25. We will invest in security with clear accountability for outcomes—because security spending must deliver security results. To secure our country, our priority will remain on increasing the fighting capability of our armed forces and other security agencies by boosting personnel and procuring cutting-edge platforms and other hardware. We are also pursuing a new era of criminal justice system to stamp out terrorism, banditry, kidnapping for ransom and other violent crimes. Our administration is resetting the national security architecture and establishing a new national counterterrorism doctrine—a holistic redesign anchored on unified command, intelligence, community stability, and counter-insurgency. This new doctrine will fundamentally change how we confront terrorism and other violent crimes that have become existential threats to our corporate survival and have heightened anxiety among our people.

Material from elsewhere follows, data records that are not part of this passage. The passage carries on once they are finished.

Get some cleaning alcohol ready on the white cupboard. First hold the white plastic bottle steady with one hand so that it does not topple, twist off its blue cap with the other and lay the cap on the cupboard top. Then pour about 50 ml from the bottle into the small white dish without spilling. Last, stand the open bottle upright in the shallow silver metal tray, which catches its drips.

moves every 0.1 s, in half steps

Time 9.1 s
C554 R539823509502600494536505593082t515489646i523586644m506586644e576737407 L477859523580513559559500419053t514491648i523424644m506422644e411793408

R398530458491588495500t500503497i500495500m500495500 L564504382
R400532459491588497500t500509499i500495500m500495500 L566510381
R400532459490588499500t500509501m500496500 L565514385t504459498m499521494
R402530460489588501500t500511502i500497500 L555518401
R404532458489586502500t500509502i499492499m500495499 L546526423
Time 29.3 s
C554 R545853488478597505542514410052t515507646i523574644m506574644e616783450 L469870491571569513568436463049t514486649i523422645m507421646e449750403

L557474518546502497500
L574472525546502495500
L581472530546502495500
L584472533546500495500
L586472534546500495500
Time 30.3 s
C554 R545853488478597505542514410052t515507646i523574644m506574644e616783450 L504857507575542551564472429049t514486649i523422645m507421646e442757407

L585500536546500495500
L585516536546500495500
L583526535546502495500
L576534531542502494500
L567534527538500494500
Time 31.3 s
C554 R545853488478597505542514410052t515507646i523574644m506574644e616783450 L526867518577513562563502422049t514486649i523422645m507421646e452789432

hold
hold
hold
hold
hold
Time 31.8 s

Henceforth, and under this new architecture, any armed group or gun-wielding non-state actors operating outside state authority will be regarded as terrorists. These include bandits, militias, armed gangs, criminal networks with weapons, armed robbers, violent cult groups, forest-based armed collectives, and foreign-linked mercenaries. Groups or individuals conducting violence for political, ethnic, financial, or sectarian objectives are also classified as terrorists. Members of any group extorting communities, kidnapping civilians, occupying or seeking to occupy territory within Nigeria will be classified as terrorists. The denominator is that if you wield lethal weapons and act outside the state’s authority, you are a terrorist. Any individual or entity that enables the listed groups as financiers, money handlers, harbourers, informants, ransom facilitators, and negotiators will also be classified as terrorists. Political protectors and intermediaries, transporters, arms suppliers, and safe-house owners will be declared as terrorists. Politicians, traditional rulers, community leaders, and religious leaders who facilitate and encourage violent actions and terror within Nigeria and against our citizens are also terrorists.
26. No nation can grow beyond the quality of its people. The 2026 Budget strengthens investments in education, skills, healthcare, and social protection.
39. It is with great pleasure, therefore, that I lay before this distinguished Joint Session of the National Assembly the 2026 Appropriation Bill of the Federal Republic of Nigeria, titled: “Budget of Consolidation, Renewed Resilience and Shared Prosperity”.
May God bless the Federal Republic of Nigeria.